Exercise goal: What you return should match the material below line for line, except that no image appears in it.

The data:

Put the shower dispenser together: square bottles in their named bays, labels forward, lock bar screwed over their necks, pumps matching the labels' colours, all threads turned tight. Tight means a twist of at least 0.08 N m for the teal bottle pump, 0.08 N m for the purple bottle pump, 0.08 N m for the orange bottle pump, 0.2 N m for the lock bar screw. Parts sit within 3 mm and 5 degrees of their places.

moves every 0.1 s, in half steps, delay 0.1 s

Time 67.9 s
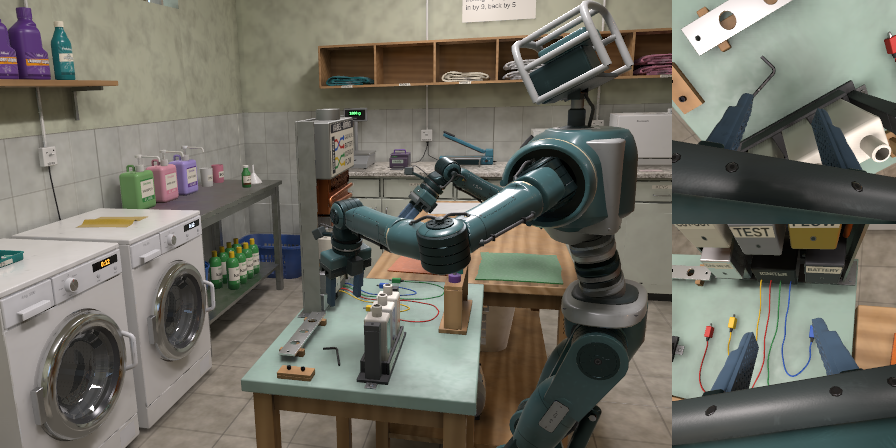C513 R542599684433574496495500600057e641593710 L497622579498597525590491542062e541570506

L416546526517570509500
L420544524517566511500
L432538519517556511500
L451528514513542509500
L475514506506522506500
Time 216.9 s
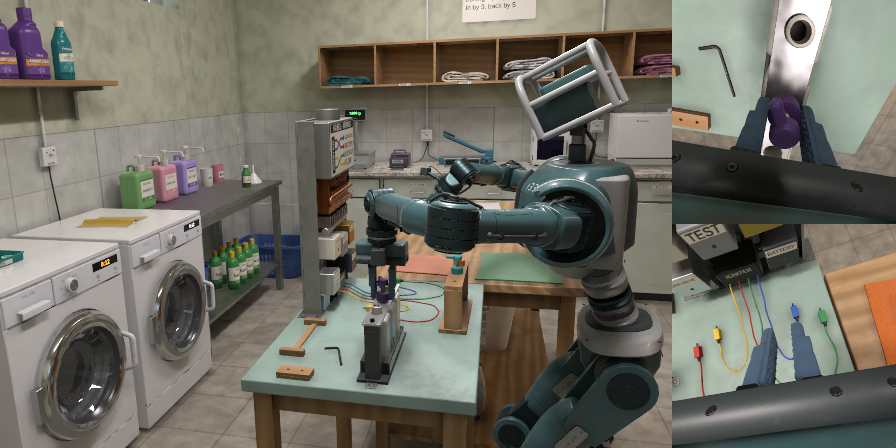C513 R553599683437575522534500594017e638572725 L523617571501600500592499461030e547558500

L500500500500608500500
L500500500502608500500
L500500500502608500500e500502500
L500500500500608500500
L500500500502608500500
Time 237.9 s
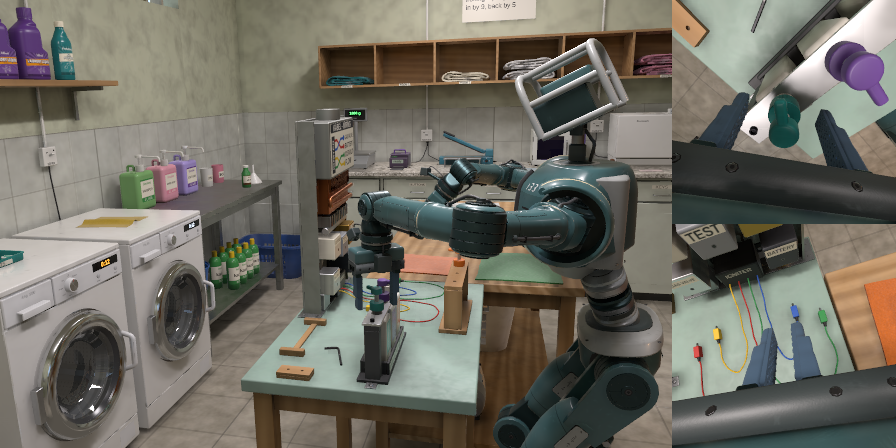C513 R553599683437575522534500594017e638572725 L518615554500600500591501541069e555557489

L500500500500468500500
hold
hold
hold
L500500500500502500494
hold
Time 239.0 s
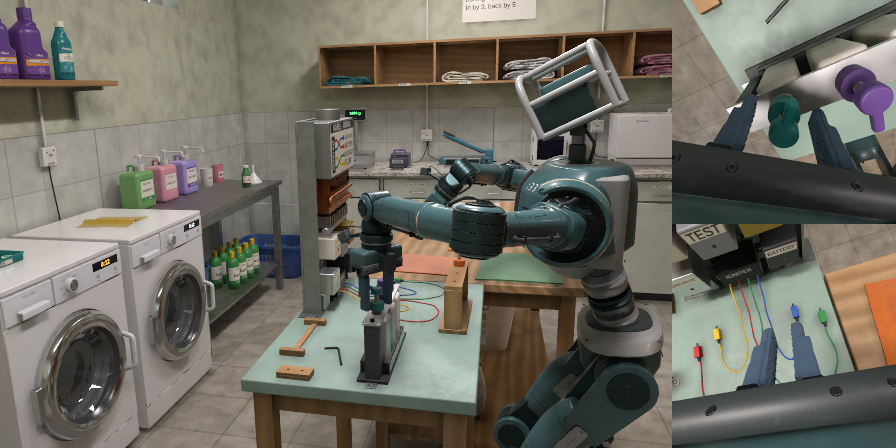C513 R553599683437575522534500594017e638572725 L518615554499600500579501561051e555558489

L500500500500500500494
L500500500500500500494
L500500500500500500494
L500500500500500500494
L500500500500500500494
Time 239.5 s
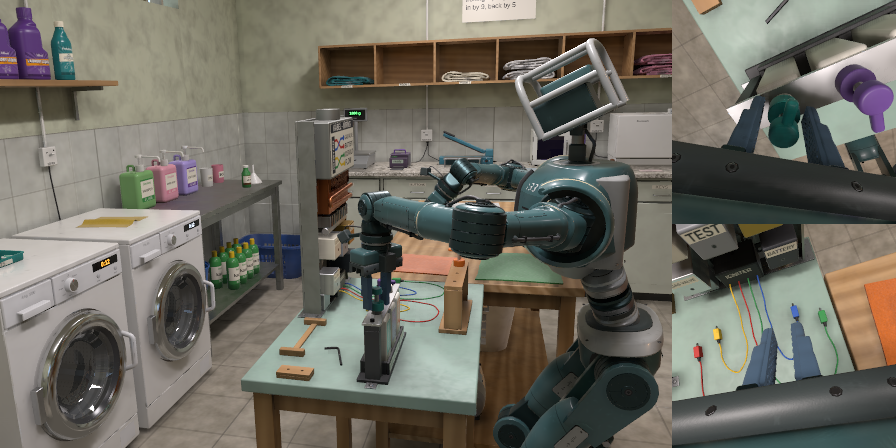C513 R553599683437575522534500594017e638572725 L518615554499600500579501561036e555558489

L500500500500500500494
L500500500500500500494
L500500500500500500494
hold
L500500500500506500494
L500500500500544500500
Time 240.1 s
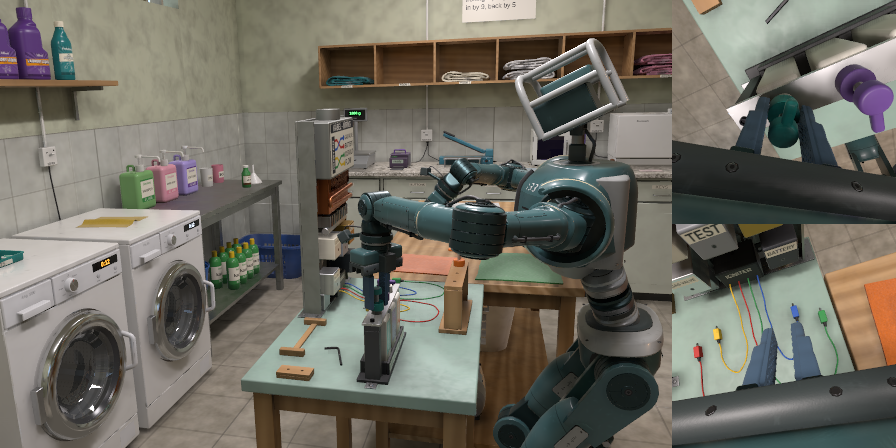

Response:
Put the shower dispenser together: square bottles in their named bays, labels forward, lock bar screwed over their necks, pumps matching the labels' colours, all threads turned tight. Tight means a twist of at least 0.08 N m for the teal bottle pump, 0.08 N m for the purple bottle pump, 0.08 N m for the orange bottle pump, 0.2 N m for the lock bar screw. Parts sit within 3 mm and 5 degrees of their places.

moves every 0.1 s, in half steps, delay 0.1 s

Time 67.9 s
C513 R542599684433574496495500600057e641593710 L497622579498597525590491542062e541570506

L416546526517570509500
L420544524517566511500
L432538519517556511500
L451528514513542509500
L475514506506522506500
Time 216.9 s
C513 R553599683437575522534500594017e638572725 L523617571501600500592499461030e547558500

L500500500500608500500
L500500500502608500500
L500500500502608500500e500502500
L500500500500608500500
L500500500502608500500
Time 237.9 s
C513 R553599683437575522534500594017e638572725 L518615554500600500591501541069e555557489

L500500500500468500500
hold
hold
hold
L500500500500502500494
hold
Time 239.0 s
C513 R553599683437575522534500594017e638572725 L518615554499600500579501561051e555558489

L500500500500500500494
L500500500500500500494
L500500500500500500494
L500500500500500500494
L500500500500500500494
Time 239.5 s
C513 R553599683437575522534500594017e638572725 L518615554499600500579501561036e555558489

L500500500500500500494
L500500500500500500494
L500500500500500500494
hold
L500500500500506500494
L500500500500544500500
Time 240.1 s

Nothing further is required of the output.